Прозрачно-акцентированное, выразительно-чувственное, стилистически изумительное звучание в уфимском спектакле дарит мужской хор (хормейстер – Александр Алексеев), а из ансамбля солистов, который с музыкальной точки зрения ничуть не слабее, чем с точки зрения актерско-драматической, три солиста хорошо запомнились еще по «Гераклу». Это роскошный, «бархатно-певучий» баритон Ян Лейше в партии Эрнесто (бывший Геракл), весьма сноровистый и обаятельный лирический тенор Сергей Сидоров в партии Экклитико (бывший Гилл) и, наконец, сопрано Диляра Идрисова в партии Фламинии (бывшая Иола), эмоционально-выразительная, восхитительно-яркая восходящая звезда труппы, вокальное мастерство которой по-особому упоительно и филигранно. А с певцом в партии Буонафеде, комически вальяжным, харизматичным и опытным баритоном Владимиром Копытовым, мы встречаемся на сей раз впервые, и эта встреча – также весьма оптимистична.

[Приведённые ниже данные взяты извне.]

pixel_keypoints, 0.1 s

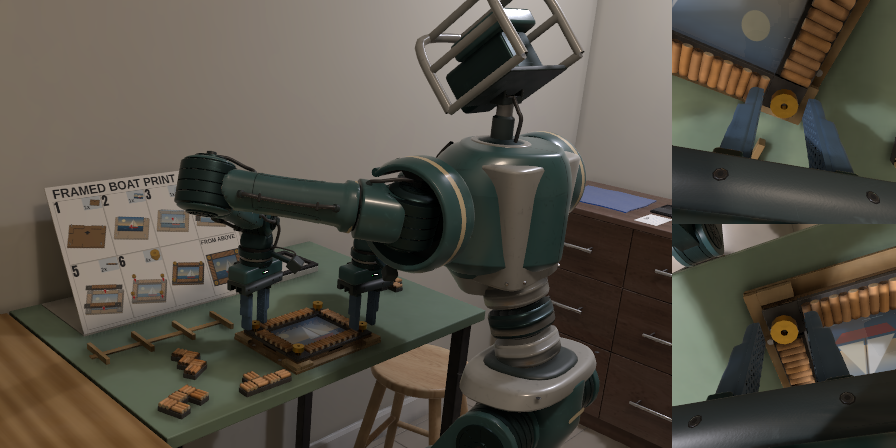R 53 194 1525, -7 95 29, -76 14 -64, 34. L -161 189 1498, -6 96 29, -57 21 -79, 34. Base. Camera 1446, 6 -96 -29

Впечатления от довольно мастеровитых сопрано Лилии Халиковой (Клариче) и еще одного (чуть более спинтового) тенора Алима Каюмова (Чекко) также достойны, а меццо-сопрано Регина Звегинцева в партии Лизетты по окраске тембра – всё же больше сопрано, чем меццо, но для этой партии это не так уж и важно. И, наконец, великолепный кудесник проекта – Артём Макаров (главный дирижер театра, музыкальный руководитель и дирижер постановки). Невероятно вдумчивый, стилистически тонкий и обстоятельный музыкант убеждает в том, что вести корабль труппы сквозь музыкальные рифы ему явно по силам!